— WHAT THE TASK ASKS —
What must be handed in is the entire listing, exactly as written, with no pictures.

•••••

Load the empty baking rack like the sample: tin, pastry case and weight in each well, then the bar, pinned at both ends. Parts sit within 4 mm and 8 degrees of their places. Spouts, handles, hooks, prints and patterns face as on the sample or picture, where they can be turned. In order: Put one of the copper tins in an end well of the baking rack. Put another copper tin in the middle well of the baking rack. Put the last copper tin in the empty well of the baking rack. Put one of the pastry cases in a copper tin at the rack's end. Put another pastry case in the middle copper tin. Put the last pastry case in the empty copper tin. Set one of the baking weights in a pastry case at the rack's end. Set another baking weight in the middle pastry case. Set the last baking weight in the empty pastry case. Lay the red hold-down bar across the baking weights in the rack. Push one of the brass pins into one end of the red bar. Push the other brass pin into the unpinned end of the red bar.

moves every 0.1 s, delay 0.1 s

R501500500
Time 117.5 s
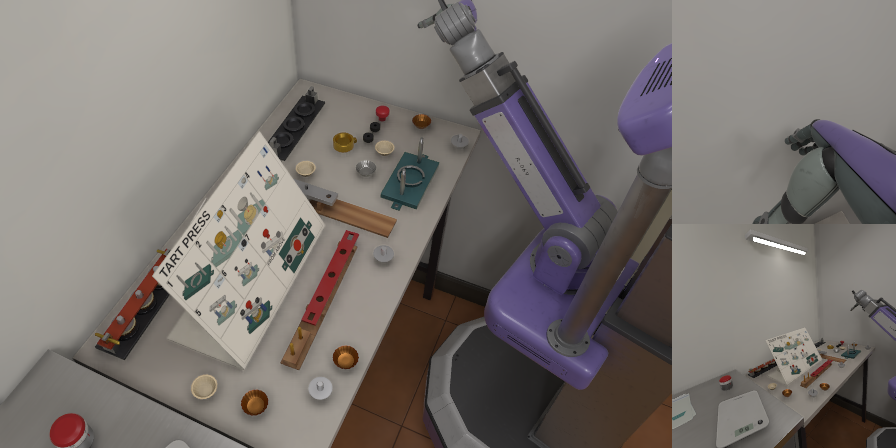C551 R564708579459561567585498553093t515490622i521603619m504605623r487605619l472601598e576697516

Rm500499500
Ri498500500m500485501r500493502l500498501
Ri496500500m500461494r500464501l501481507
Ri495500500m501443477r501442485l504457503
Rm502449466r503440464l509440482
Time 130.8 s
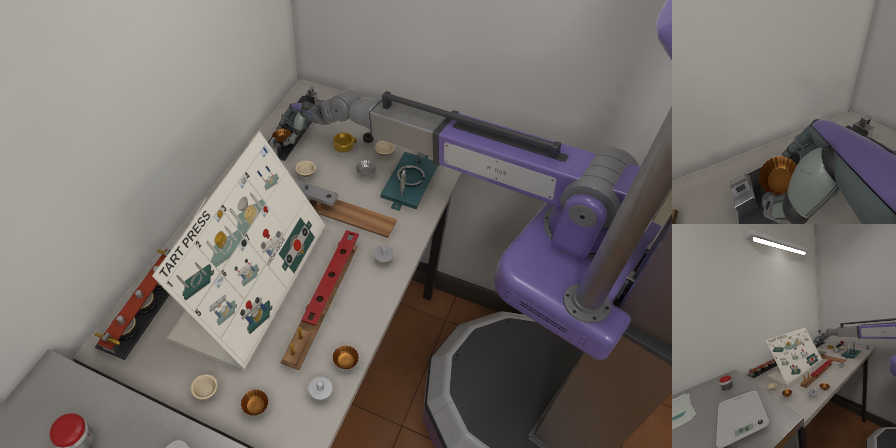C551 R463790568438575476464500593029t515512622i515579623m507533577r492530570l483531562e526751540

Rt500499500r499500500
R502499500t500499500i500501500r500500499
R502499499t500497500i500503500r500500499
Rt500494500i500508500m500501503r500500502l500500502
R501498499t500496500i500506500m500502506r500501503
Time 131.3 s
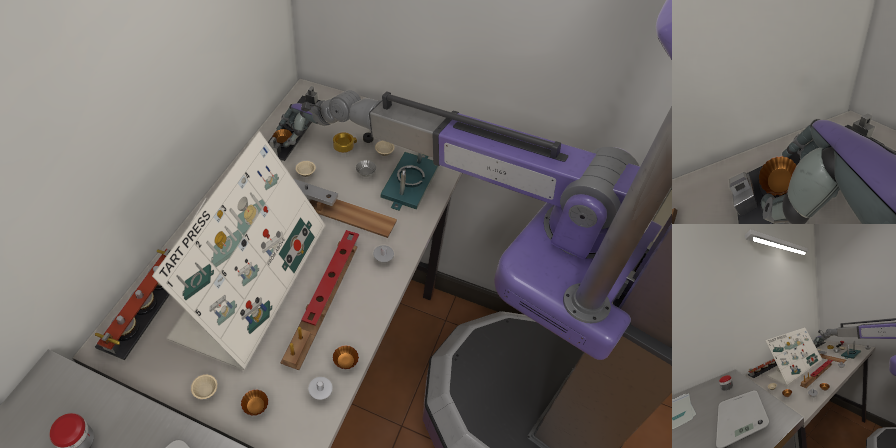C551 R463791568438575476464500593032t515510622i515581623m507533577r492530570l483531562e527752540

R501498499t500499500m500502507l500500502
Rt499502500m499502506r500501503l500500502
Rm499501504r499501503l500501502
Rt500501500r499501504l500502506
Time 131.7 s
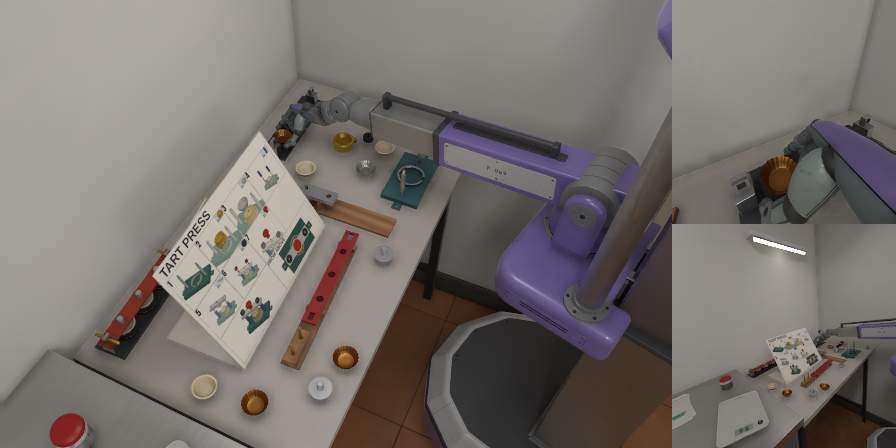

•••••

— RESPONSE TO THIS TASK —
Load the empty baking rack like the sample: tin, pastry case and weight in each well, then the bar, pinned at both ends. Parts sit within 4 mm and 8 degrees of their places. Spouts, handles, hooks, prints and patterns face as on the sample or picture, where they can be turned. In order: Put one of the copper tins in an end well of the baking rack. Put another copper tin in the middle well of the baking rack. Put the last copper tin in the empty well of the baking rack. Put one of the pastry cases in a copper tin at the rack's end. Put another pastry case in the middle copper tin. Put the last pastry case in the empty copper tin. Set one of the baking weights in a pastry case at the rack's end. Set another baking weight in the middle pastry case. Set the last baking weight in the empty pastry case. Lay the red hold-down bar across the baking weights in the rack. Push one of the brass pins into one end of the red bar. Push the other brass pin into the unpinned end of the red bar.

moves every 0.1 s, delay 0.1 s

R501500500
Time 117.5 s
C551 R564708579459561567585498553093t515490622i521603619m504605623r487605619l472601598e576697516

Rm500499500
Ri498500500m500485501r500493502l500498501
Ri496500500m500461494r500464501l501481507
Ri495500500m501443477r501442485l504457503
Rm502449466r503440464l509440482
Time 130.8 s
C551 R463790568438575476464500593029t515512622i515579623m507533577r492530570l483531562e526751540

Rt500499500r499500500
R502499500t500499500i500501500r500500499
R502499499t500497500i500503500r500500499
Rt500494500i500508500m500501503r500500502l500500502
R501498499t500496500i500506500m500502506r500501503
Time 131.3 s
C551 R463791568438575476464500593032t515510622i515581623m507533577r492530570l483531562e527752540

R501498499t500499500m500502507l500500502
Rt499502500m499502506r500501503l500500502
Rm499501504r499501503l500501502
Rt500501500r499501504l500502506
Time 131.7 s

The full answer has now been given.